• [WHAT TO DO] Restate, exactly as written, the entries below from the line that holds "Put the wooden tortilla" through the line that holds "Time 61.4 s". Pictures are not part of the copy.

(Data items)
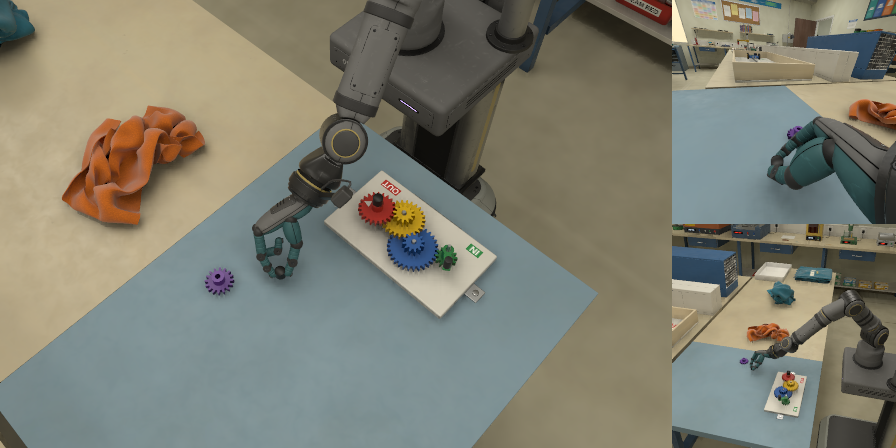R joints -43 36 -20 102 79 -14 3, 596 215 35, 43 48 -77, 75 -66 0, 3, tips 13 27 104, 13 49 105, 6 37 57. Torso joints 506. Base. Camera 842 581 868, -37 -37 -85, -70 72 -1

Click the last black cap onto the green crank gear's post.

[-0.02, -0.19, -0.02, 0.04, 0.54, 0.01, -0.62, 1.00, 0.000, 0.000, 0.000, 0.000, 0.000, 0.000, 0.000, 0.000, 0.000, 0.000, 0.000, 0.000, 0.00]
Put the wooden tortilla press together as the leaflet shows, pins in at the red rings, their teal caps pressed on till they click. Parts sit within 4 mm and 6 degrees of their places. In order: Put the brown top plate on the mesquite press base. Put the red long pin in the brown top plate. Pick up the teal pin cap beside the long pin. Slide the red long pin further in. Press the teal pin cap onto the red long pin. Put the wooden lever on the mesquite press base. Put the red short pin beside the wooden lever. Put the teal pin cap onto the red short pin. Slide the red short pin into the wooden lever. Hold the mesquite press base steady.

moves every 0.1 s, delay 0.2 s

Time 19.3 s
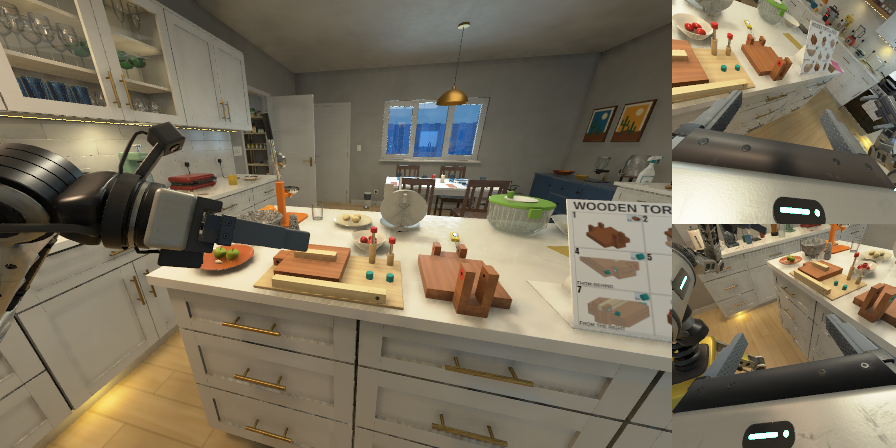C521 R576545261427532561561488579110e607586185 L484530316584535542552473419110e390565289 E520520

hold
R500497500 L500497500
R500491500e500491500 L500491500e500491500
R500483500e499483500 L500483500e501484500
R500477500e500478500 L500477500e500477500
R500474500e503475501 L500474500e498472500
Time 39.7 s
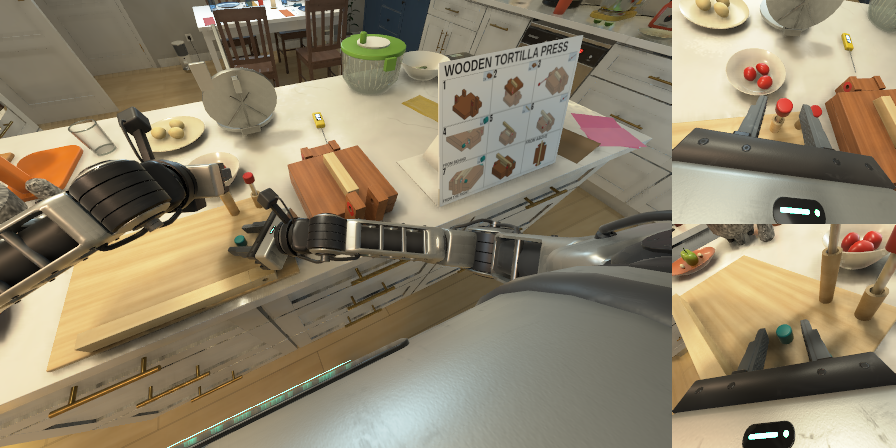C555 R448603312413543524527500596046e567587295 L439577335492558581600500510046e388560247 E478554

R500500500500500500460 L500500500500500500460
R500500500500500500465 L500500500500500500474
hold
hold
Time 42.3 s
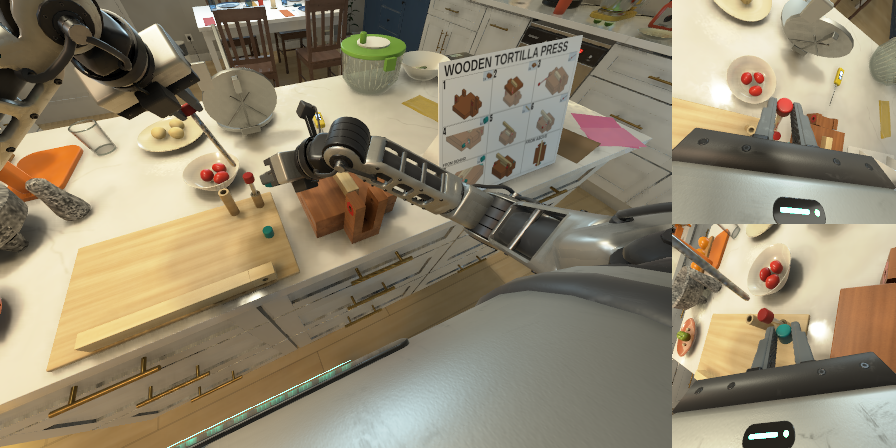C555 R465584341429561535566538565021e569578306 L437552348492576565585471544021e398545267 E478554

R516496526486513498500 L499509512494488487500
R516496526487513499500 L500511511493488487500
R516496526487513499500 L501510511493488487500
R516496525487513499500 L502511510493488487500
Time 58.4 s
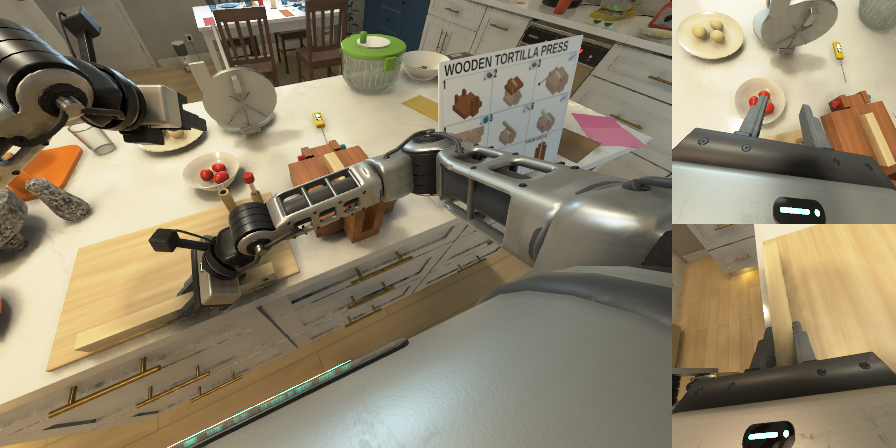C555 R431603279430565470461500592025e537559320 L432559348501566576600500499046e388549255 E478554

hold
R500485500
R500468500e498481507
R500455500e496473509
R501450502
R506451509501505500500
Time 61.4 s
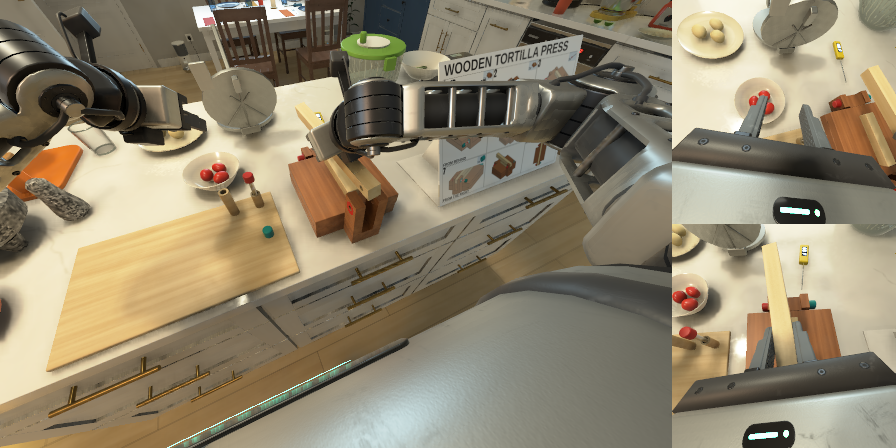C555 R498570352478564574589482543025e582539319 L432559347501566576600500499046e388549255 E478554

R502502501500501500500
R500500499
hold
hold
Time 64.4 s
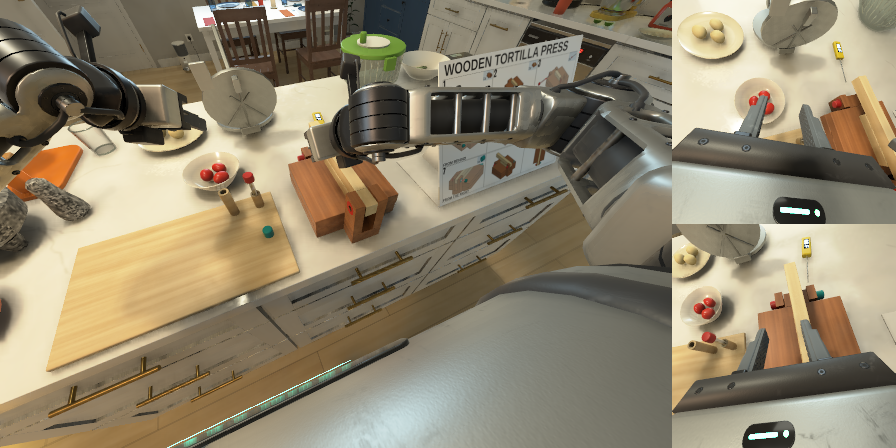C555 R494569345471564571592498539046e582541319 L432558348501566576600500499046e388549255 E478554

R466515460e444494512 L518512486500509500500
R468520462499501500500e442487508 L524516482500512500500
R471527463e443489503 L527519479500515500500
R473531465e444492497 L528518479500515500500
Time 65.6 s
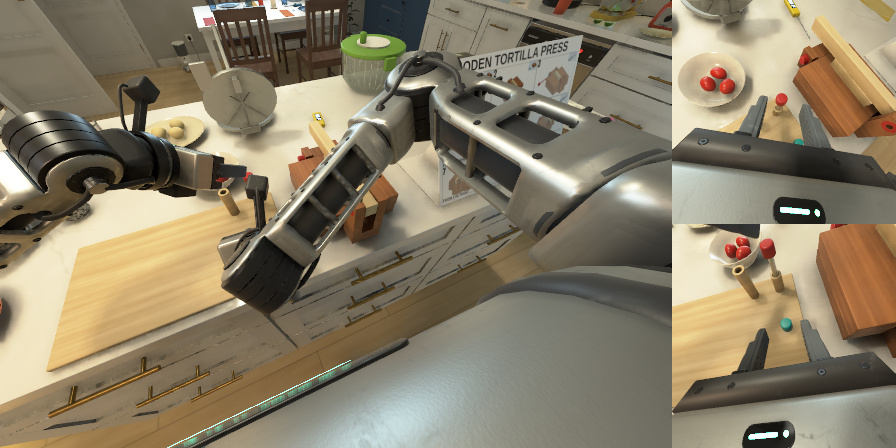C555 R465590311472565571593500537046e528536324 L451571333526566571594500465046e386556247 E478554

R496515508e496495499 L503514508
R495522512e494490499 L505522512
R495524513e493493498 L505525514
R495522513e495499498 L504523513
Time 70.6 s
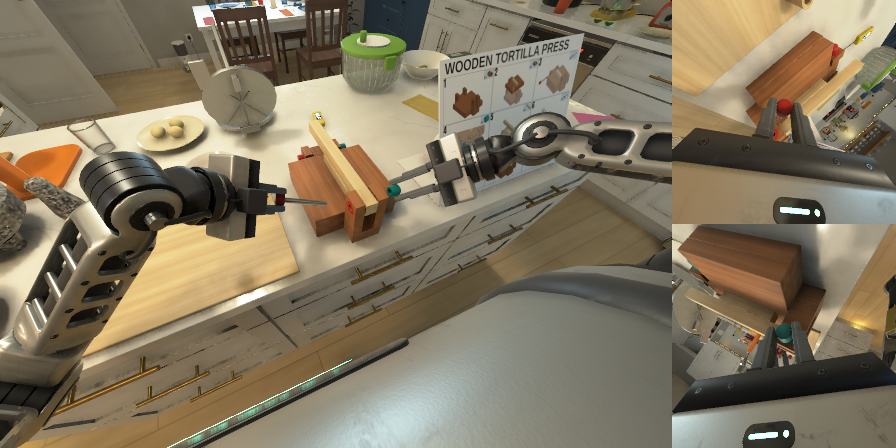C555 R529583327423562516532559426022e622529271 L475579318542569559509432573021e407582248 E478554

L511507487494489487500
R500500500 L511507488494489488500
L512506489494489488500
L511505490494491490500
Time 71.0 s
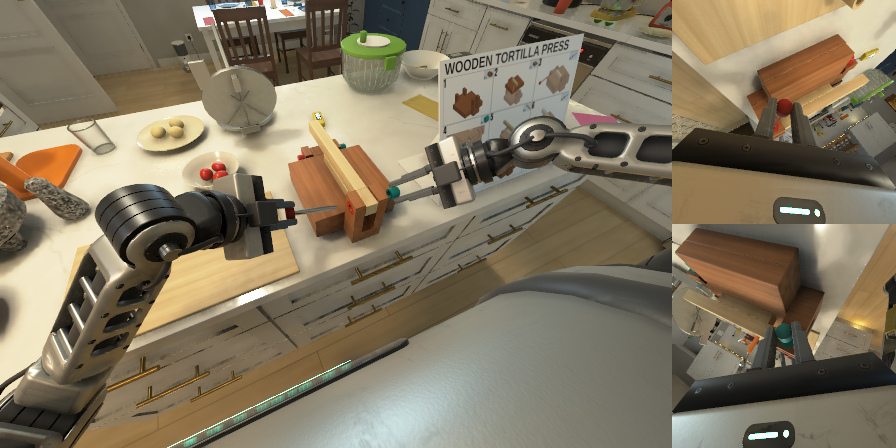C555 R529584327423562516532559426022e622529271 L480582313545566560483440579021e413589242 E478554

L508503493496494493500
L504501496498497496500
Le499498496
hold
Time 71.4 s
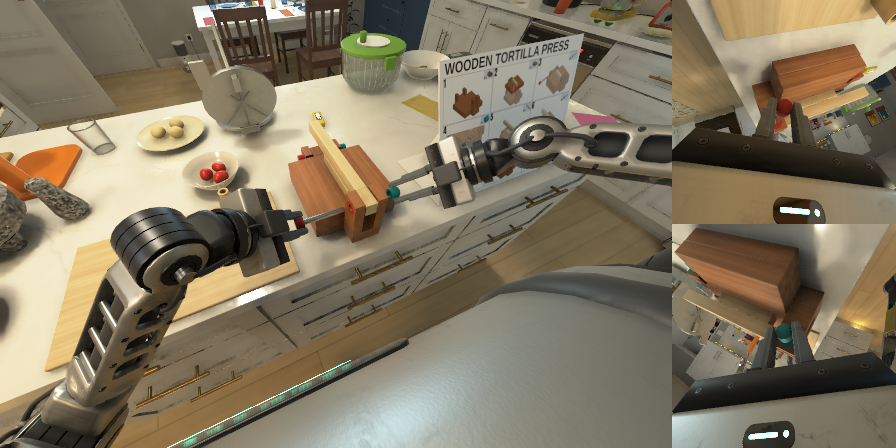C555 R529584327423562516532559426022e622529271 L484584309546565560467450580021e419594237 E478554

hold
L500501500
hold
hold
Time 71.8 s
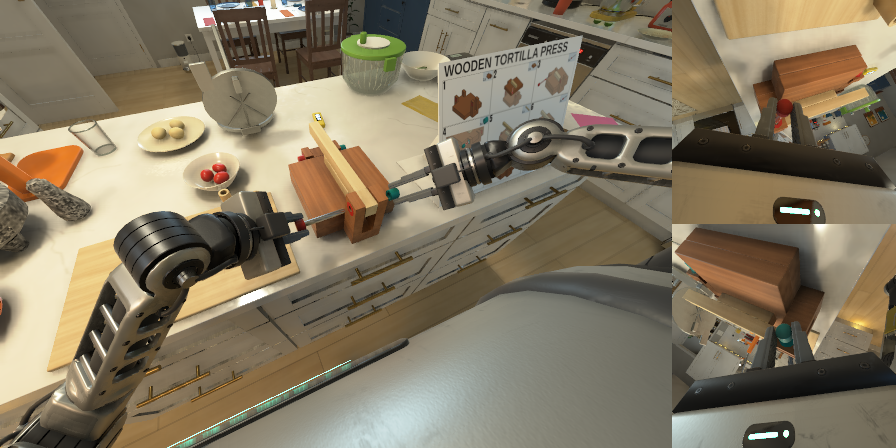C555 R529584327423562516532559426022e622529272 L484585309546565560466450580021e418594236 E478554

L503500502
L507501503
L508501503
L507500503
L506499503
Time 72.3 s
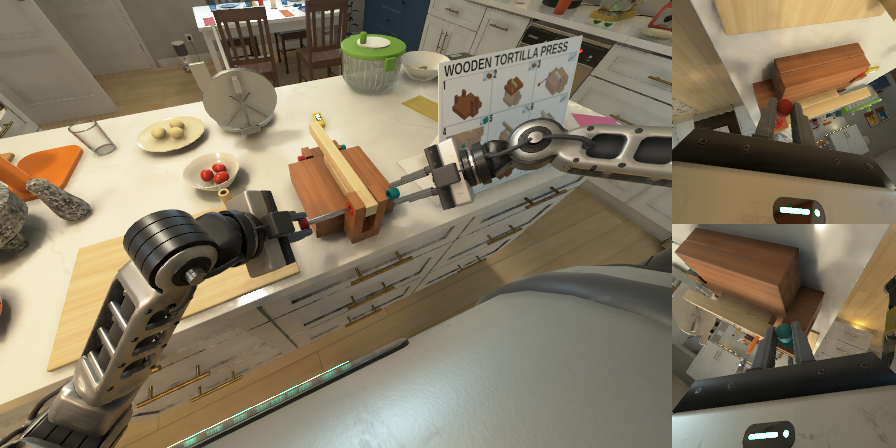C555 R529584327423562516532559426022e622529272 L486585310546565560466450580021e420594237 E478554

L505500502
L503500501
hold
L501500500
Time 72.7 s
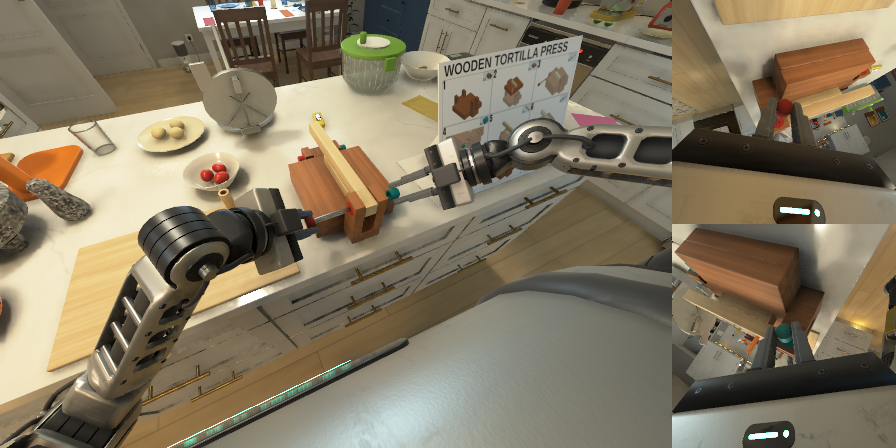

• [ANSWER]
Put the wooden tortilla press together as the leaflet shows, pins in at the red rings, their teal caps pressed on till they click. Parts sit within 4 mm and 6 degrees of their places. In order: Put the brown top plate on the mesquite press base. Put the red long pin in the brown top plate. Pick up the teal pin cap beside the long pin. Slide the red long pin further in. Press the teal pin cap onto the red long pin. Put the wooden lever on the mesquite press base. Put the red short pin beside the wooden lever. Put the teal pin cap onto the red short pin. Slide the red short pin into the wooden lever. Hold the mesquite press base steady.

moves every 0.1 s, delay 0.2 s

Time 19.3 s
C521 R576545261427532561561488579110e607586185 L484530316584535542552473419110e390565289 E520520

hold
R500497500 L500497500
R500491500e500491500 L500491500e500491500
R500483500e499483500 L500483500e501484500
R500477500e500478500 L500477500e500477500
R500474500e503475501 L500474500e498472500
Time 39.7 s
C555 R448603312413543524527500596046e567587295 L439577335492558581600500510046e388560247 E478554

R500500500500500500460 L500500500500500500460
R500500500500500500465 L500500500500500500474
hold
hold
Time 42.3 s
C555 R465584341429561535566538565021e569578306 L437552348492576565585471544021e398545267 E478554

R516496526486513498500 L499509512494488487500
R516496526487513499500 L500511511493488487500
R516496526487513499500 L501510511493488487500
R516496525487513499500 L502511510493488487500
Time 58.4 s
C555 R431603279430565470461500592025e537559320 L432559348501566576600500499046e388549255 E478554

hold
R500485500
R500468500e498481507
R500455500e496473509
R501450502
R506451509501505500500
Time 61.4 s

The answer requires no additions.